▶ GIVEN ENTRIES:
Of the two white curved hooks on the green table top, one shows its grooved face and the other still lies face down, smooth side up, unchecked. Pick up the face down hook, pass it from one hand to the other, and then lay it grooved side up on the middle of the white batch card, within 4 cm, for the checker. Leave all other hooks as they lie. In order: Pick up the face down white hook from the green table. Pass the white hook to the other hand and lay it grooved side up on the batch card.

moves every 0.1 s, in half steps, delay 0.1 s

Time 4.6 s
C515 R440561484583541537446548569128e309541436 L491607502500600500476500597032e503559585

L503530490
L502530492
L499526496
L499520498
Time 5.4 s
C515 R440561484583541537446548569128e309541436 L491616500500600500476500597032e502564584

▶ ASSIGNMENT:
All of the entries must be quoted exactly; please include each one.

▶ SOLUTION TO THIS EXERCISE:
Of the two white curved hooks on the green table top, one shows its grooved face and the other still lies face down, smooth side up, unchecked. Pick up the face down hook, pass it from one hand to the other, and then lay it grooved side up on the middle of the white batch card, within 4 cm, for the checker. Leave all other hooks as they lie. In order: Pick up the face down white hook from the green table. Pass the white hook to the other hand and lay it grooved side up on the batch card.

moves every 0.1 s, in half steps, delay 0.1 s

Time 4.6 s
C515 R440561484583541537446548569128e309541436 L491607502500600500476500597032e503559585

L503530490
L502530492
L499526496
L499520498
Time 5.4 s
C515 R440561484583541537446548569128e309541436 L491616500500600500476500597032e502564584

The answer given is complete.